Identify your primary development environment and pick one or two integration channels. For example, a GitHub Actions bot that comments on PRs or a Slack command that triggers scans.

Step 3: Set Up Automated PR Review

For the remediation goal, the agent must automatically evaluate every pull request that changes front-end code. Configure your CI pipeline to trigger the agent on pull request events. The agent should:

Check for modifications to HTML, JSX, CSS, or other UI-related files.
Run a series of accessibility checks (structure, names, announcements, alt text, focus order).
If it finds a fixable issue, apply the remediation and commit it directly to the PR branch.

GitHub’s own agent reviewed 3,535 pull requests with a 68% resolution rate – set your targets accordingly.

Step 4: Identify and Categorize Issue Types

Based on your codebase’s history, list the most frequent accessibility issues. The pilot found these top five (in order):

Making structure and relationships clear to assistive technologies (e.g., missing landmarks, improper heading hierarchy)
Providing clear and concise names for interactive controls (e.g., missing aria-labels or button names)
Ensuring users are aware of important announcements (e.g., live region updates)
Ensuring text alternatives for non-text content (e.g., missing alt attributes)
Moving keyboard focus through pages in a logical order (e.g., tabindex misuse)

Map each issue to a set of rules the agent can check programmatically. For trickier decisions, let the agent flag the issue for human review.

Step 5: Build the Agent Architecture

Design a modular system:

LLM core – A general-purpose model capable of understanding code context and accessibility guidelines.
Tool layer – Functions the agent can call: scan HTML, query a11y rules, generate fixes, commit changes.
Memory / context – Keep track of recent PRs, common patterns, and already-applied fixes to avoid duplication.
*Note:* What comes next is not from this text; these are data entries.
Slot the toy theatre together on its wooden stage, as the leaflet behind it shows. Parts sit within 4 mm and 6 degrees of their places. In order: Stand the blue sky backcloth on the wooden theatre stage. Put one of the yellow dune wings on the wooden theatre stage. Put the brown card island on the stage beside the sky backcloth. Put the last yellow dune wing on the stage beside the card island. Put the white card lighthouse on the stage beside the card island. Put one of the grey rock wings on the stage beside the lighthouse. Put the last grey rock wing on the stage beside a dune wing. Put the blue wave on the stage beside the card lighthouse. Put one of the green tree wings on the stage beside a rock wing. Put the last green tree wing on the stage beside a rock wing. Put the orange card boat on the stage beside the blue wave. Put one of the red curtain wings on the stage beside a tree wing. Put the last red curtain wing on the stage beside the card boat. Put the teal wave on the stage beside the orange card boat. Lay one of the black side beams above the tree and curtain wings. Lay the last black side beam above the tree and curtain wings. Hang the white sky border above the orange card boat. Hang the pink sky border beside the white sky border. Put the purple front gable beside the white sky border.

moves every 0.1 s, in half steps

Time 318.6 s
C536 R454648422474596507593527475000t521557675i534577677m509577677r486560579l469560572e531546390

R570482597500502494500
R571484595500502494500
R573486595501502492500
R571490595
Keep in mind that multi-agent workflows can fail. Start with a single agent and only split tasks if performance demands it. Use the agents.md pattern to document behavior (see resources).

Step 6: Adopt the Right Mindset

This is a critical, human-focused step. The social model of disability teaches that barriers are created by the environment, not by individuals. Your agent is not a silver bullet – it augments human effort, not replaces it. Communicate this to your team:

The agent catches objective, low-hanging issues, freeing developers to focus on nuanced, context-dependent problems.
It respects the boundaries of what can be automatically fixed (e.g., it won’t redesign a page).
Transparency about the agent’s limitations builds trust and encourages more robust human oversight.

When the scope is clear, your team will embrace the agent as a helpful teammate rather than an imposing audit tool.

Step 7: Launch, Monitor, and Iterate

Start with a small subset of repositories or issue types. Track metrics:

Number of PRs reviewed
Resolution rate (issues found vs. fixed)
False positive/negative rate
Developer satisfaction (survey)

Use the feedback to fine-tune your detection rules and LLM prompts. The pilot achieved a 68% resolution rate – you can improve by iterating on the agent’s context window and rule set.

Tips for Success

Start small, scale later. Focus on one integration (e.g., PR review) before adding CLI or editor support.
Use real remediation data. The top five issues from your own pull requests give you a training set that is representative of your codebase.
Document agent behavior. Maintain an agents.md file that describes how the agent works, when it triggers, and what it can/cannot fix. This aligns team expectations and aids debugging.
Combine automated and manual review. Let the agent fix obvious errors (missing alt text, incorrect aria roles) but always flag subjective ones (contrast decisions, logical order) for a human.
Celebrate wins. When the agent removes barriers for assistive technology users, share that impact with the team. It reinforces the value of accessibility.
Stay current. LLMs and accessibility guidelines evolve. Revisit your agent’s prompts and rules every quarter.